NO344724B1 - An aquatic system - Google Patents

Description

An aquatic system

Field of the invention

The invention concerns the field of floating structures, more particularly to a system for mooring one or more structures in a body of water, as set out by the preamble of claim 1, and to a method of controlling the vertical position of a structure in a body of water, as set out by the preamble of claim 4.

Background of the invention

Floating aquatic installations generally comprise a structure having one or more mooring lines which are connected to respective seabed anchors. As an example, a fishfarming plant comprises a net pen floating with its upper portion in, or immediately above, the water surface. The net pen is maintained in position by a plurality of mooring lines or/and chains. Such installations are subjected to wind and waves which may jeopardize operations and damage equipment.

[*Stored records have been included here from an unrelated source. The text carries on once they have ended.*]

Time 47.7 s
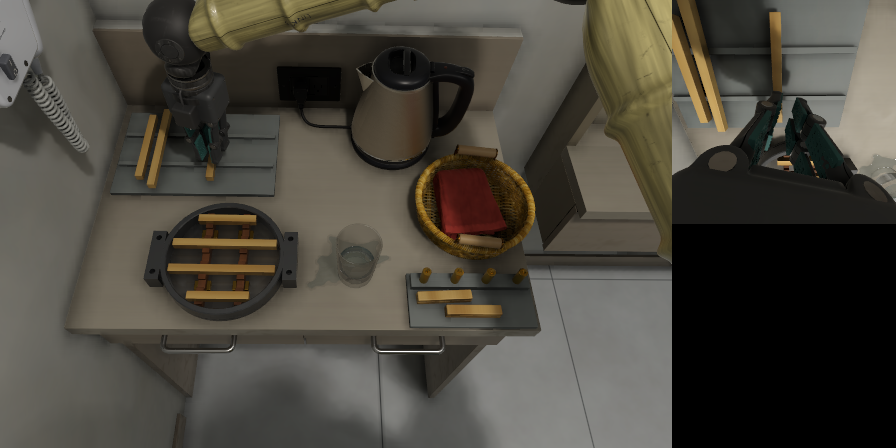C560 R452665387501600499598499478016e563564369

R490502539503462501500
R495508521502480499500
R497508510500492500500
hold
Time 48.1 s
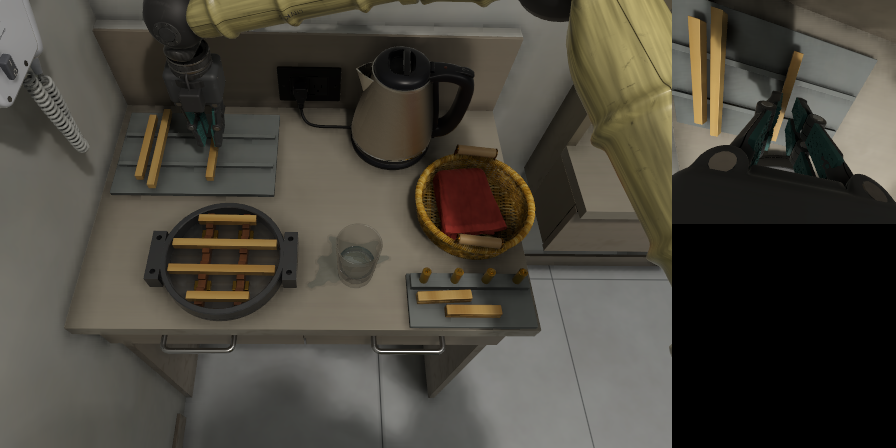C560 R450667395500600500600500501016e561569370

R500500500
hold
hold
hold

It is therefore a desire to develop arrangements that are more robust, whereby the installations may be placed farther out from shore.

One such arrangement is to submerge the installation in order to reduce impacts from the surf zone and extreme environmental loads at the surface. Submergence will also avoid impacts from biological and chemical environment that typically are present at or near the water surface, and mitigate or avoid operational aspects concerning security, obstruction of maritime surface activities, and unwanted visual impact to the surroundings.

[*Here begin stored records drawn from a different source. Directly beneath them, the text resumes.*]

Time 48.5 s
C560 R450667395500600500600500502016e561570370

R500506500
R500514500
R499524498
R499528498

The prior art includes TW 201112947 A, which discloses a net cage, a plurality of floats, a plurality of cable ropes, a plurality of buoys and a plurality of anchors. A buoy is arranged on the cable rope between the net cage and the seabed anchor. The buoy makes the cable rope generate tension force to act on the net cage so as to make the net cage generate horizontal force to resist a water current.

The prior art also includes US 5655938 A, which discloses fish cage which is moored by two lines to respective seabed anchors. A float/ballast assembly, in which the buoyancy may be controlled, is incorporated into the mooring lines at two points on either side of the cage. The cage preferably has positive buoyancy which will allow it to float on the surface with some of its volume above water.

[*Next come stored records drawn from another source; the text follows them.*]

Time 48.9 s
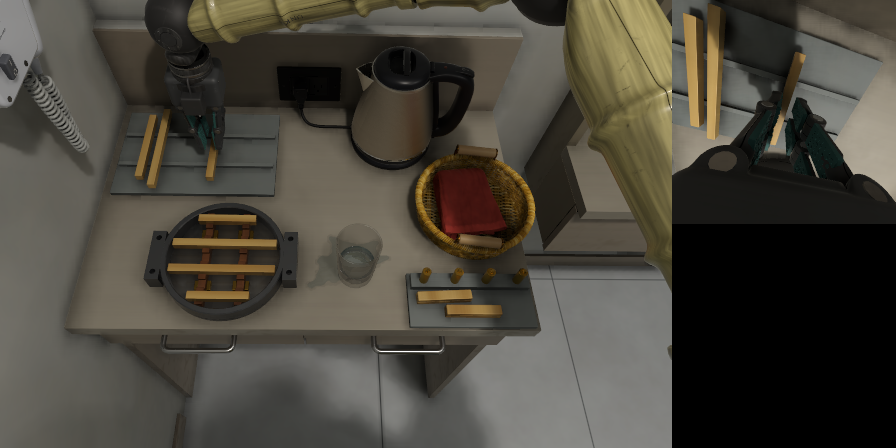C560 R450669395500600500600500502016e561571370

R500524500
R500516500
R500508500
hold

The prior art also includes JPH 11178474 A, which discloses a cage having buoyancy means and “deflectors” and being connected to seabed anchors by mooring wires. Submerged, buoys are connected to each wire. When the horizontal water currents increase, a downward force is generated by the deflectors, hence forcing the cage towards the seabed. When the water current subsides, the downward force subsides correspondingly, and the cage ascends towards the surface.

The prior art also includes KR 101185861 B1, which discloses a submersible fish cage comprising a cage body with a buoyancy controller. The buoyancy controller includes a buoyancy controlling tank having an empty space in the inside, a cover plate assembled to the upper side of the buoyancy controlling tank, a weight installed on the lower side of the buoyancy controlling tank, a sea water valve penetrating the bottom of the buoyancy controlling tank, and an air valve penetrating the cover plate. The air valve is connected to a control buoy having an air injection-discharge unit connected to an air hose. The buoyancy controller is connected to an upper pipe or a lower frame of the cage body. The cage is moored to seabed anchors via mooring lines suspended by surface buoys.

The prior art also includes JP 20100129552 A, KR 100925403 B1, KR 100270931 B1, KR 100885630 B1, RU 2105471 C1, JP 2016158516 A and EP 0076151 A2, which all disclose devices for submerging fish farming plants and cages.

The present invention provides improvement to the prior art, and offers also other advantages.

Summary of the invention

The invention is set forth and characterized in the main claim, while the dependent claims describe other characteristics of the invention.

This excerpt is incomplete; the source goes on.